Rosie slept well and had a good morning. Unfortunately, her central line came off about an inch from her site, had to go for an x-ray. The line is still on the right area so they continued her chemo for now but she will need another surgery for a new central line again. At least, we are on the right place for it.
She received her first set of 2 doses of chemo today for cycle #4. It includes 2 drugs: Carboplatin & Thiotepa. The latter drug goes out through the pores via sweat glands so she requires 4 bed baths and mouth care per day until 24 hours after her last dose. They expect her immune system to drop by Friday on which she start to be kept on reverse isolation and low bacteria diet.
February 22, 2012
Rosie has received 2 days of intensive chemo drugs for cycle 4. No further chemo drugs until her next cycle, hooray! Currently, she is doing fine being playful but slightly weak. She will have her Stem Cell transplant on Friday to aid with her recovery.
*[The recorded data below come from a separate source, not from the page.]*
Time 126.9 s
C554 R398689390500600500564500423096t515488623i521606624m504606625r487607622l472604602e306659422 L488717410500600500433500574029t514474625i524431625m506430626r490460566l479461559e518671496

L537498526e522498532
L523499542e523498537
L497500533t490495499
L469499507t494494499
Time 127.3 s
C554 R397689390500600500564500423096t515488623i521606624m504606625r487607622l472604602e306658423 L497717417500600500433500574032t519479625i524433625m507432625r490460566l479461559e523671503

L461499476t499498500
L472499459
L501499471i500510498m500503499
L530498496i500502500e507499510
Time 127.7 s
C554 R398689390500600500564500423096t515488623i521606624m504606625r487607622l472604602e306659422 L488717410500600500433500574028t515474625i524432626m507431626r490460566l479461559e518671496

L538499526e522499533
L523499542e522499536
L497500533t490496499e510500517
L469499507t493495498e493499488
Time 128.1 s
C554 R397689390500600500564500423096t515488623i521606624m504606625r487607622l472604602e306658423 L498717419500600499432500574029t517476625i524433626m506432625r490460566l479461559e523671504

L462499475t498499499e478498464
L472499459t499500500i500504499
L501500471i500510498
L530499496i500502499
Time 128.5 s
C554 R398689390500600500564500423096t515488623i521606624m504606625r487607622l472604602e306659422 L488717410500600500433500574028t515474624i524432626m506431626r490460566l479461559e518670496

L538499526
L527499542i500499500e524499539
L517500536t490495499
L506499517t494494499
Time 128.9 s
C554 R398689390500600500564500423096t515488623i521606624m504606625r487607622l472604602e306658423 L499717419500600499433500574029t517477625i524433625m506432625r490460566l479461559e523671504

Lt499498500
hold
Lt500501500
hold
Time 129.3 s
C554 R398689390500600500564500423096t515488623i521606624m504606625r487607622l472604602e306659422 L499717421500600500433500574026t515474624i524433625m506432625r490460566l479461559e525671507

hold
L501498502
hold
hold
She will have her surgery tomorrow for her fourth central line replacement which usually takes them minutes to do, she would require fasting from midnight.
Although, she is not officially on protective isolation until Friday, we were placed in one of the special rooms that has Laminar Air Flow system that continually filters the air. So there is this fan blowing against the head of the bed and the air pressure in the room is different from the outside. With her immunity dropping, I lean on God to continually protect and heal Rosie and for me to be healthy and be allowed to continue to care for her.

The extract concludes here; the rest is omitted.